Addressing disrespect and abuse in childbirth in Kenya

Tuesday, 11 Apr 2017
On the International Day for Maternal Health and Rights, Options’ Team Leader Nicole Sijenyi Fulton reflects on the observations she made on this day last year about disrespect and abuse in childbirth in Kenya, and what Options is doing.

As I walked through the reception area of our office in Bungoma last week, a shocking newspaper article caught my eye titled ‘The Hell that is Delivery Rooms’.

While the title was sensational, I turned the page and found that the substance was very real.

The article is based on a recent scientific paper published in the journal BMC Pregnancy & Childbirth, about the manifestations and drivers of mistreatment of women during childbirth in Kenya. The full paper summarises the findings from qualitative research conducted in 2011.

The authors have used their existing data to tell us more about a reality we would rather not talk about: the fact that women are abused, neglected and detained all across Kenya when they give birth. They are slapped for not pushing hard enough, verbally abused for being from the wrong tribe, and ignored completely for being too poor. To add insult to injury, both nurses and women give reasons to justify abuse, indicating that these practices have become normalised in the health system. Sadly, physical abuse is often explained as being acceptable in the interests of a ‘safe delivery’.

This mentality is captured in several quotes, including this one from a nurse:

“The issue of mothers saying nurses are bad must be dealt with in the community. They should be informed that nurses are not bad. Ideally any mother who has delivered in a hospital is slapped on the thighs to facilitate or encourage her to push because if the mothers do not push the danger is obvious”.

The UK government-funded Maternal and Newborn Improvement (MANI) project is working in partnership with the Bungoma County Department of Health to directly tackle this important issue. Rather than sweeping the problem under the rug, Bungoma county has set an example for the country by stepping out boldly to say that these practices must change. 

Throughout last year, MANI supported Bungoma to kick start a rights-based approach to maternity care. Eighty-seven health workers, facility managers and board members have been trained in respectful maternity care to date. Training participants have shared their observations of disrespect and abuse saying ‘It is very frequent. We see it happen daily.’

In addition to training, MANI is supporting community scorecard meetings where community members and health workers meet to track performance and implement solutions, as well as the provision of ongoing debriefing support for health workers. In 2017 MANI will also support the government to conduct regular client exit interviews to capture the prevalence of disrespect and abuse after training, and to feed this real time data back into the quality improvement processes at health facilities.

Last year on this day I called on all of us to recognise that failures in the health system play a role in creating the working conditions in which health workers mistreat their clients. This remains true. As summarised by one of our training participants,

 “We are doing our best on the ground but we have no support. We are working under a lot of stress.” … “We are so overworked, with no time to rest. In my facility many times I work 24 hours because there is no one else and if I don’t work the community complains and I will lose my job. So I just hold on, knowing that I am not giving it my best.”

This year, as we read the detailed findings in the BMC publication, I would also like to call on my fellow nurses to think deeply. While we are overworked, we must also stop hiding behind excuses, and we must hold each other accountable. I believe that deep down, we all know that is it wrong to slap a woman in labour, to pinch her to make her listen.

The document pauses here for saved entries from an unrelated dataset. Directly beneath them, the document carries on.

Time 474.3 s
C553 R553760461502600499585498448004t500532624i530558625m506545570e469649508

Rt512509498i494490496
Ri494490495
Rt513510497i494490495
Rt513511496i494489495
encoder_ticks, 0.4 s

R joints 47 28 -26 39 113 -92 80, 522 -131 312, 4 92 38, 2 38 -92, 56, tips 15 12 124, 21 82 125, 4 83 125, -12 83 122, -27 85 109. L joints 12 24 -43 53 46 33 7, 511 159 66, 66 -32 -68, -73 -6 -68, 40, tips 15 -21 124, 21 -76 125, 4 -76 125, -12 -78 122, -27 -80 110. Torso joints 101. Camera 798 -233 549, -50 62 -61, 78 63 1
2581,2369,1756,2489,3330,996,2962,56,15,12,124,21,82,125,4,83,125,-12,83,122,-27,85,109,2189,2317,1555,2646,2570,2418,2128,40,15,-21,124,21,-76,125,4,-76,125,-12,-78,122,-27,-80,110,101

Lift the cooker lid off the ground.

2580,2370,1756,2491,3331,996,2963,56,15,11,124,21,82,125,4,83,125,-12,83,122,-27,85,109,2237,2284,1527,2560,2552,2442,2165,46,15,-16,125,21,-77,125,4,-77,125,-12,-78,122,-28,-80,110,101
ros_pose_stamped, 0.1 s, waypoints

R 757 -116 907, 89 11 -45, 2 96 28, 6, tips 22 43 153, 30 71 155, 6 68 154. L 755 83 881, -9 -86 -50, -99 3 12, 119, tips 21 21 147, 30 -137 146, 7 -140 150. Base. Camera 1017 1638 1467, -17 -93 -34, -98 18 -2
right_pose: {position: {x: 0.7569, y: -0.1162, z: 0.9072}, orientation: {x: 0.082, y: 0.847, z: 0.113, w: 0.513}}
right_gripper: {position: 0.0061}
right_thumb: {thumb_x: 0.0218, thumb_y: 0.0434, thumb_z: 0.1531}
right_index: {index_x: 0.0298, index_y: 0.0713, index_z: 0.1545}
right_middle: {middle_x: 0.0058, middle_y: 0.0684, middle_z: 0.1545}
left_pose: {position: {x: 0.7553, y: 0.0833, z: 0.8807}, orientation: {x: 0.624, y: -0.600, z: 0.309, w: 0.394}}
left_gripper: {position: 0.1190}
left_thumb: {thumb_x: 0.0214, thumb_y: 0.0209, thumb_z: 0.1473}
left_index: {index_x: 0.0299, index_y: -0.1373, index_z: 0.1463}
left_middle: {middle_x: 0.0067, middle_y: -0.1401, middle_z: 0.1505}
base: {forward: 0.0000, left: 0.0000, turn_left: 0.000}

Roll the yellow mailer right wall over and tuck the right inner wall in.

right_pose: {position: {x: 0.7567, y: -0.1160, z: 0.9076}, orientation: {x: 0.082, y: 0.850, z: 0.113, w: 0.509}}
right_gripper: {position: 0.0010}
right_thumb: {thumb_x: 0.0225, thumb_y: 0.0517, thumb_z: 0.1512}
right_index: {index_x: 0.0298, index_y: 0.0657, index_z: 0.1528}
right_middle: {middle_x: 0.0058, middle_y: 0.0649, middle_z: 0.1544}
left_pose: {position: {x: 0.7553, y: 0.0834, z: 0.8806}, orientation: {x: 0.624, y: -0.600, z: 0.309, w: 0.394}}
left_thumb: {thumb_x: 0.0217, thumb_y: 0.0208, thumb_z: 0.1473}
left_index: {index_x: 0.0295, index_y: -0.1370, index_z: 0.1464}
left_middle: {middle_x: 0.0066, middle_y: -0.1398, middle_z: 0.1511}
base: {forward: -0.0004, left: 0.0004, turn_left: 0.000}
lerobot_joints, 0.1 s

When we open ourselves to this honest self-reflection, we see a painful truth – summarised here by one of our training participants in Bungoma: 

“It was so touching going through the activity when I recall what I have been doing to my patients because it is so real … we are going to stop that, we feel bad about it. I can’t believe I am part of this system. It’s unbelievable”.

Change must happen at all levels, and the individual level starts with us. On this international day for maternal health and rights, let us agree that all Kenyan women have the right to a childbirth where they are not slapped, a childbirth where they are treated with respect. Let us roll up our sleeves together to make this right a reality.